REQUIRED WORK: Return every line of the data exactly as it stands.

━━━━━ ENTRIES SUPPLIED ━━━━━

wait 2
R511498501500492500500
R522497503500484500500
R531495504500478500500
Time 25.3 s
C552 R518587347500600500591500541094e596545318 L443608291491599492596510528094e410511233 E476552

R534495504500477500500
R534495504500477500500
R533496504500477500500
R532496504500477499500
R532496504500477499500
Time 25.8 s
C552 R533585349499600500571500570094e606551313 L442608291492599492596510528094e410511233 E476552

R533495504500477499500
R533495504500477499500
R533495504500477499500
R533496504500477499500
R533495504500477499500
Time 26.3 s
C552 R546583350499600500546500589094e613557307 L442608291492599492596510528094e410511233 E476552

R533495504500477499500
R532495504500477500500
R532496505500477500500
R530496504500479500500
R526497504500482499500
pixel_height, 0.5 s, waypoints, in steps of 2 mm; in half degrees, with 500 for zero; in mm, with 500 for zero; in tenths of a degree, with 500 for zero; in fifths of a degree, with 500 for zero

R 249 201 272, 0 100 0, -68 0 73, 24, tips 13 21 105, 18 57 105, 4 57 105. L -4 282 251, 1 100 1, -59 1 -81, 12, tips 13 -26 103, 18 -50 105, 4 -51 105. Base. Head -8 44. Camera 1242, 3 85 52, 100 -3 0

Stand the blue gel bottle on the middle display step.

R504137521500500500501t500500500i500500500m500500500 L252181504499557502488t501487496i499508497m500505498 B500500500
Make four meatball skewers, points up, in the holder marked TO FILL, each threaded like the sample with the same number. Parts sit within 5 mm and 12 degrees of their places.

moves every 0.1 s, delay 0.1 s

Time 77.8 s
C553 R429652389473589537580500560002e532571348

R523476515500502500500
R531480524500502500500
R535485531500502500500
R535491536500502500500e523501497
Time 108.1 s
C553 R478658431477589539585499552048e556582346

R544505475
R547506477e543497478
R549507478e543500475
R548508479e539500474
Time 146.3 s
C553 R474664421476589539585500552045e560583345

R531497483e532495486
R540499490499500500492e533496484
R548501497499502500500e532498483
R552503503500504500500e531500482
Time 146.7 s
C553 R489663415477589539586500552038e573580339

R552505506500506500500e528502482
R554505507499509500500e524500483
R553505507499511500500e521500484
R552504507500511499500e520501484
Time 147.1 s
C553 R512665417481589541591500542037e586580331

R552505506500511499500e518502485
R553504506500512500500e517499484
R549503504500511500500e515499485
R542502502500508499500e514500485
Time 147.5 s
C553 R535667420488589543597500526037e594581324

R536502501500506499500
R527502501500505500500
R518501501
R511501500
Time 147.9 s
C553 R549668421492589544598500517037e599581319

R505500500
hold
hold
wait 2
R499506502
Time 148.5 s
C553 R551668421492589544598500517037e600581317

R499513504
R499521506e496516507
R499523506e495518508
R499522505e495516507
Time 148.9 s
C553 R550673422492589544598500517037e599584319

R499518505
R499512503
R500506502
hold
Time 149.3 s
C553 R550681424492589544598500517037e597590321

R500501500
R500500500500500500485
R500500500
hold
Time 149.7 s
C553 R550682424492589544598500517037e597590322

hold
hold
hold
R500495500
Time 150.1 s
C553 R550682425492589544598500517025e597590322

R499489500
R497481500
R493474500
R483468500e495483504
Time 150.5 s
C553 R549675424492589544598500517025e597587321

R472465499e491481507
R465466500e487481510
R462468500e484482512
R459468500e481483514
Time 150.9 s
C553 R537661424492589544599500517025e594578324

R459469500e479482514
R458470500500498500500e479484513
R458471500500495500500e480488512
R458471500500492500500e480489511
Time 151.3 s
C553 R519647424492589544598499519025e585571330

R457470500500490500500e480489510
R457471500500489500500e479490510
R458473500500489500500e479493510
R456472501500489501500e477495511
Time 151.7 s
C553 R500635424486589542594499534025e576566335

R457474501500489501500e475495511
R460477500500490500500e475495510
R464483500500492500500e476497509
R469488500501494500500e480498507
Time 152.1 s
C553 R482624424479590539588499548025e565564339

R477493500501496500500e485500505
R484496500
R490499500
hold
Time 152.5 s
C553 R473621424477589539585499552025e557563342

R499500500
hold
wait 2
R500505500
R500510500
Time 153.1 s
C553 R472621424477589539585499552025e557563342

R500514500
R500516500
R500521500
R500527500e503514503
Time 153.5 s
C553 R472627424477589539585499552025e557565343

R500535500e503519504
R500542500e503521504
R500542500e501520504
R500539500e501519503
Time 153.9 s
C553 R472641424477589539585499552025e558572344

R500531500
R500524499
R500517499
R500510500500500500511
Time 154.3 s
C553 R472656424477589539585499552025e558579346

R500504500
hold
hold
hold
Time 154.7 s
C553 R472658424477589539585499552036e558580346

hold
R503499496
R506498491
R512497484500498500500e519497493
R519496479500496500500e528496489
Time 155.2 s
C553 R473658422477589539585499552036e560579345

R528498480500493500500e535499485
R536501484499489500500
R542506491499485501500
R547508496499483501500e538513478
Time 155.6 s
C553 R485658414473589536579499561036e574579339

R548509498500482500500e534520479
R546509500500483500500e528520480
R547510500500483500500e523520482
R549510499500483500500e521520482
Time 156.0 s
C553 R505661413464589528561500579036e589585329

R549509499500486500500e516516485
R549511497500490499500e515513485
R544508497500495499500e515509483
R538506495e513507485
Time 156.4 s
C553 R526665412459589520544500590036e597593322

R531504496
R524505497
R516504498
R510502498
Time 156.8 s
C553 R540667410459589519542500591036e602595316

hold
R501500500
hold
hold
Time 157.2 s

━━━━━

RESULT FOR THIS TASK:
wait 2
R511498501500492500500
R522497503500484500500
R531495504500478500500
Time 25.3 s
C552 R518587347500600500591500541094e596545318 L443608291491599492596510528094e410511233 E476552

R534495504500477500500
R534495504500477500500
R533496504500477500500
R532496504500477499500
R532496504500477499500
Time 25.8 s
C552 R533585349499600500571500570094e606551313 L442608291492599492596510528094e410511233 E476552

R533495504500477499500
R533495504500477499500
R533495504500477499500
R533496504500477499500
R533495504500477499500
Time 26.3 s
C552 R546583350499600500546500589094e613557307 L442608291492599492596510528094e410511233 E476552

R533495504500477499500
R532495504500477500500
R532496505500477500500
R530496504500479500500
R526497504500482499500
pixel_height, 0.5 s, waypoints, in steps of 2 mm; in half degrees, with 500 for zero; in mm, with 500 for zero; in tenths of a degree, with 500 for zero; in fifths of a degree, with 500 for zero

R 249 201 272, 0 100 0, -68 0 73, 24, tips 13 21 105, 18 57 105, 4 57 105. L -4 282 251, 1 100 1, -59 1 -81, 12, tips 13 -26 103, 18 -50 105, 4 -51 105. Base. Head -8 44. Camera 1242, 3 85 52, 100 -3 0

Stand the blue gel bottle on the middle display step.

R504137521500500500501t500500500i500500500m500500500 L252181504499557502488t501487496i499508497m500505498 B500500500
Make four meatball skewers, points up, in the holder marked TO FILL, each threaded like the sample with the same number. Parts sit within 5 mm and 12 degrees of their places.

moves every 0.1 s, delay 0.1 s

Time 77.8 s
C553 R429652389473589537580500560002e532571348

R523476515500502500500
R531480524500502500500
R535485531500502500500
R535491536500502500500e523501497
Time 108.1 s
C553 R478658431477589539585499552048e556582346

R544505475
R547506477e543497478
R549507478e543500475
R548508479e539500474
Time 146.3 s
C553 R474664421476589539585500552045e560583345

R531497483e532495486
R540499490499500500492e533496484
R548501497499502500500e532498483
R552503503500504500500e531500482
Time 146.7 s
C553 R489663415477589539586500552038e573580339

R552505506500506500500e528502482
R554505507499509500500e524500483
R553505507499511500500e521500484
R552504507500511499500e520501484
Time 147.1 s
C553 R512665417481589541591500542037e586580331

R552505506500511499500e518502485
R553504506500512500500e517499484
R549503504500511500500e515499485
R542502502500508499500e514500485
Time 147.5 s
C553 R535667420488589543597500526037e594581324

R536502501500506499500
R527502501500505500500
R518501501
R511501500
Time 147.9 s
C553 R549668421492589544598500517037e599581319

R505500500
hold
hold
wait 2
R499506502
Time 148.5 s
C553 R551668421492589544598500517037e600581317

R499513504
R499521506e496516507
R499523506e495518508
R499522505e495516507
Time 148.9 s
C553 R550673422492589544598500517037e599584319

R499518505
R499512503
R500506502
hold
Time 149.3 s
C553 R550681424492589544598500517037e597590321

R500501500
R500500500500500500485
R500500500
hold
Time 149.7 s
C553 R550682424492589544598500517037e597590322

hold
hold
hold
R500495500
Time 150.1 s
C553 R550682425492589544598500517025e597590322

R499489500
R497481500
R493474500
R483468500e495483504
Time 150.5 s
C553 R549675424492589544598500517025e597587321

R472465499e491481507
R465466500e487481510
R462468500e484482512
R459468500e481483514
Time 150.9 s
C553 R537661424492589544599500517025e594578324

R459469500e479482514
R458470500500498500500e479484513
R458471500500495500500e480488512
R458471500500492500500e480489511
Time 151.3 s
C553 R519647424492589544598499519025e585571330

R457470500500490500500e480489510
R457471500500489500500e479490510
R458473500500489500500e479493510
R456472501500489501500e477495511
Time 151.7 s
C553 R500635424486589542594499534025e576566335

R457474501500489501500e475495511
R460477500500490500500e475495510
R464483500500492500500e476497509
R469488500501494500500e480498507
Time 152.1 s
C553 R482624424479590539588499548025e565564339

R477493500501496500500e485500505
R484496500
R490499500
hold
Time 152.5 s
C553 R473621424477589539585499552025e557563342

R499500500
hold
wait 2
R500505500
R500510500
Time 153.1 s
C553 R472621424477589539585499552025e557563342

R500514500
R500516500
R500521500
R500527500e503514503
Time 153.5 s
C553 R472627424477589539585499552025e557565343

R500535500e503519504
R500542500e503521504
R500542500e501520504
R500539500e501519503
Time 153.9 s
C553 R472641424477589539585499552025e558572344

R500531500
R500524499
R500517499
R500510500500500500511
Time 154.3 s
C553 R472656424477589539585499552025e558579346

R500504500
hold
hold
hold
Time 154.7 s
C553 R472658424477589539585499552036e558580346

hold
R503499496
R506498491
R512497484500498500500e519497493
R519496479500496500500e528496489
Time 155.2 s
C553 R473658422477589539585499552036e560579345

R528498480500493500500e535499485
R536501484499489500500
R542506491499485501500
R547508496499483501500e538513478
Time 155.6 s
C553 R485658414473589536579499561036e574579339

R548509498500482500500e534520479
R546509500500483500500e528520480
R547510500500483500500e523520482
R549510499500483500500e521520482
Time 156.0 s
C553 R505661413464589528561500579036e589585329

R549509499500486500500e516516485
R549511497500490499500e515513485
R544508497500495499500e515509483
R538506495e513507485
Time 156.4 s
C553 R526665412459589520544500590036e597593322

R531504496
R524505497
R516504498
R510502498
Time 156.8 s
C553 R540667410459589519542500591036e602595316

hold
R501500500
hold
hold
Time 157.2 s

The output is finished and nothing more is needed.